Busting the myths around SBA loans

Library | 8/22/2019

Small Business Owner Making a Call

We’ve discovered that many business owners have preconceived thoughts about SBA loans that are based on misconceptions created from lack of information. SBA loans are a valuable financial tool for the small business owner. 

So, if you’ve considered an SBA loan for your business, or are just learning about the program for the first time, here are some of the common misconceptions and what you really need to know. 

 
  1. The SBA lends money directly to business owners

    The SBA works with qualified lenders, like a bank or credit union, that lend small businesses the money. The SBA guarantees a portion of the loan, allowing the lender to assume more risk and make loans that they would normally not tolerate. 
     

    1. SBA loans are only for purchasing inventory

      Although SBA loans are commonly used to purchase inventory to start a new business, there are many other ways to leverage the funds.

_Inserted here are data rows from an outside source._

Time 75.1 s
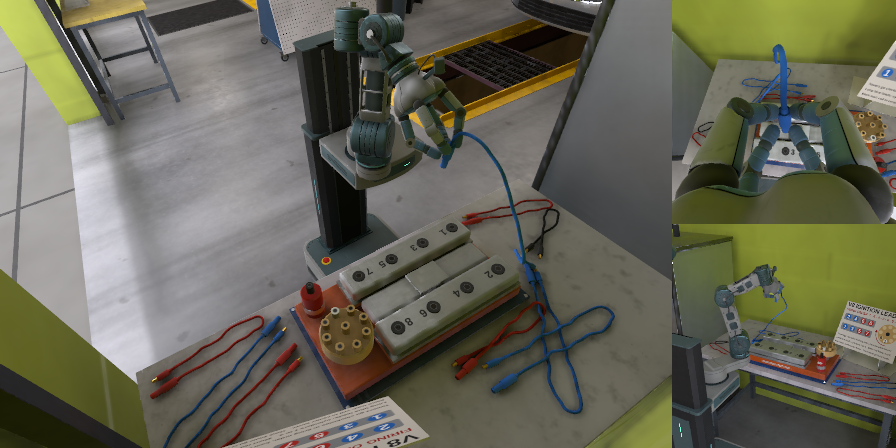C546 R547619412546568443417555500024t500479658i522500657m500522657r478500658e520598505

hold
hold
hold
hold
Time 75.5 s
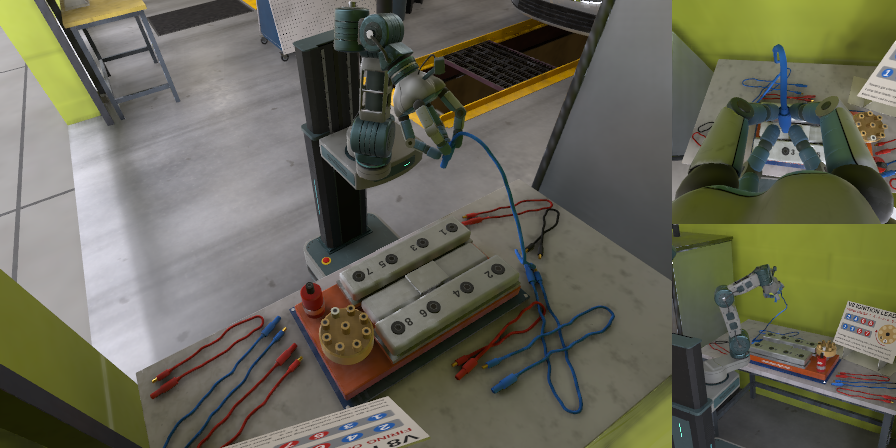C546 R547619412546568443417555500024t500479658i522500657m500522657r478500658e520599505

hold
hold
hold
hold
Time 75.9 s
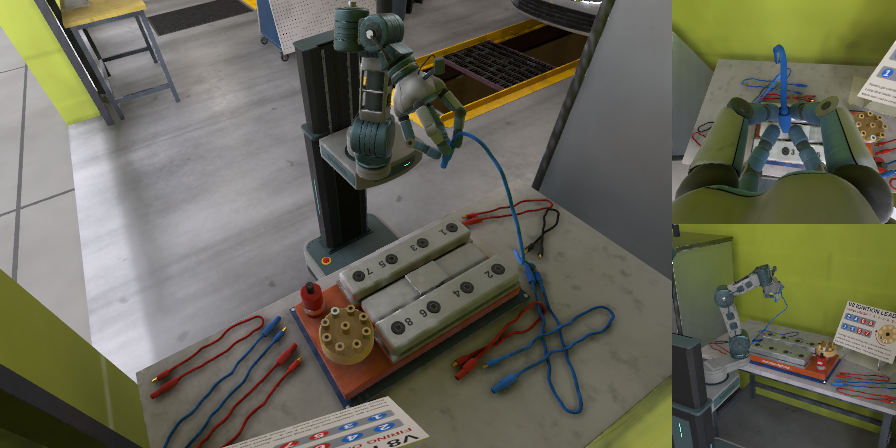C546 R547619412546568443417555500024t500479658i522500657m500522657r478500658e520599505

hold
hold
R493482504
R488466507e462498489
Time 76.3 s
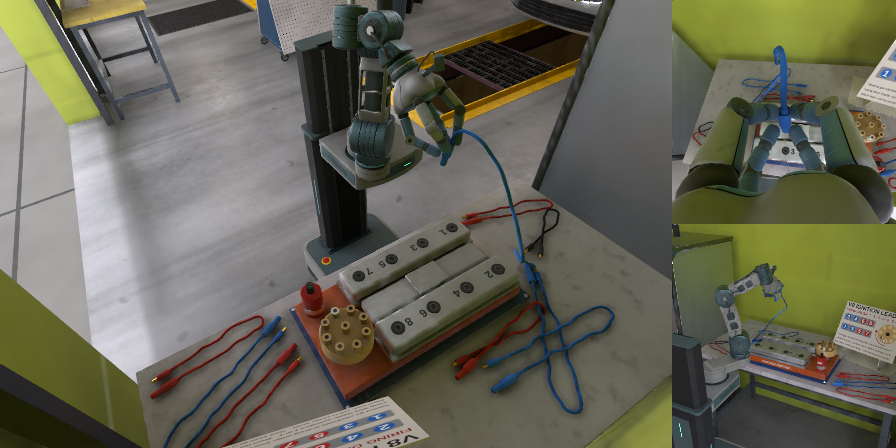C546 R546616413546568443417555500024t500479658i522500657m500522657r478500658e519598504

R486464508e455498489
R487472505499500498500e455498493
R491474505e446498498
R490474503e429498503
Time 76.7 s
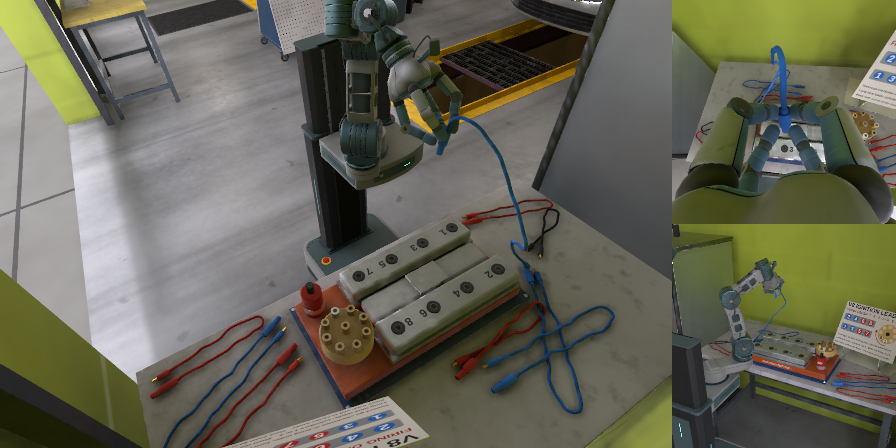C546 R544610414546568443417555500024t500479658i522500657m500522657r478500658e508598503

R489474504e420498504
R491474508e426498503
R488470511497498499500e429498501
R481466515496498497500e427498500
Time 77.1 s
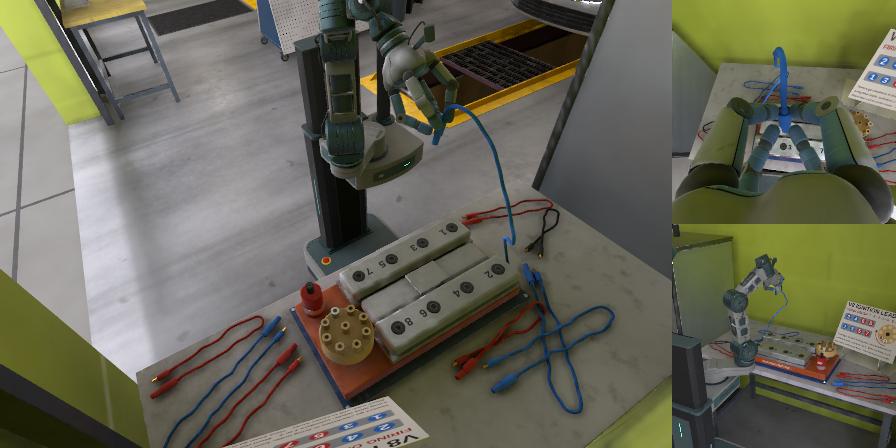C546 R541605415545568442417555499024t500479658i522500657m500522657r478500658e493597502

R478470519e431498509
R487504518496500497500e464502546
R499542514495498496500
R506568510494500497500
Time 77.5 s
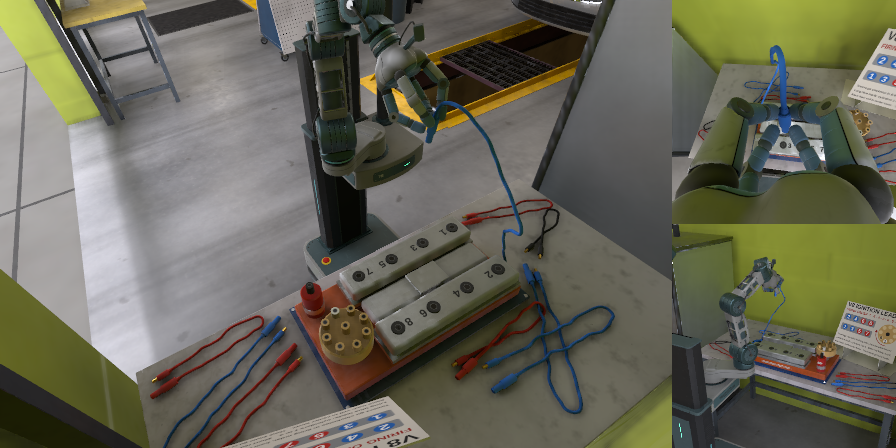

SBA loans can be used to purchase existing owner-occupied real estate, upgrade facilities, purchase machinery, finance payroll, and finance receivables. They can also be used for strategic business expansion, including the acquisition of complementary business, buying out a business partner, or launching a new location.


    2. SBA loans are only for startups

      Approximately 25 to 30% of SBA loans were used to launch and start a new venture. That means over 65% of SBA loans were used to improve or expand an existing business. In fact, many doctors, dentists, and professional service firms take advantage of SBA loans to purchase real estate to use as their office. 


    3. SBA loan interest rates are higher than other loans 

      Since the financial institution is making the loan, they are the one who sets the interest rate. The rate is reflective of the risk that the loan presents within the institutions portfolio. Although slightly higher interest rates are not uncommon, the rates and fees are normally comparable to other loan vehicles with similar risk. Interest rates can be negotiated between the borrower and lender and are subject to SBA regulated base rates and spreads. 


    4. SBA loans take a long time 

      Many business owners assume that obtaining an SBA loan will take several months. Over the past few years, the SBA has made decreasing the processing time for an SBA loan a priority across the organization. They have invested in technology and modified forms to make the entire process more efficient. In fact, it is possible to get an SBA loan processed and approved within weeks if you are working with an SBA Preferred Lender. 
       

As you can see there are many myths that surround the SBA lending process. SBA loans can truly make a difference in the life of a business, and securing the right SBA loan will put you well on your way to financing your business goals.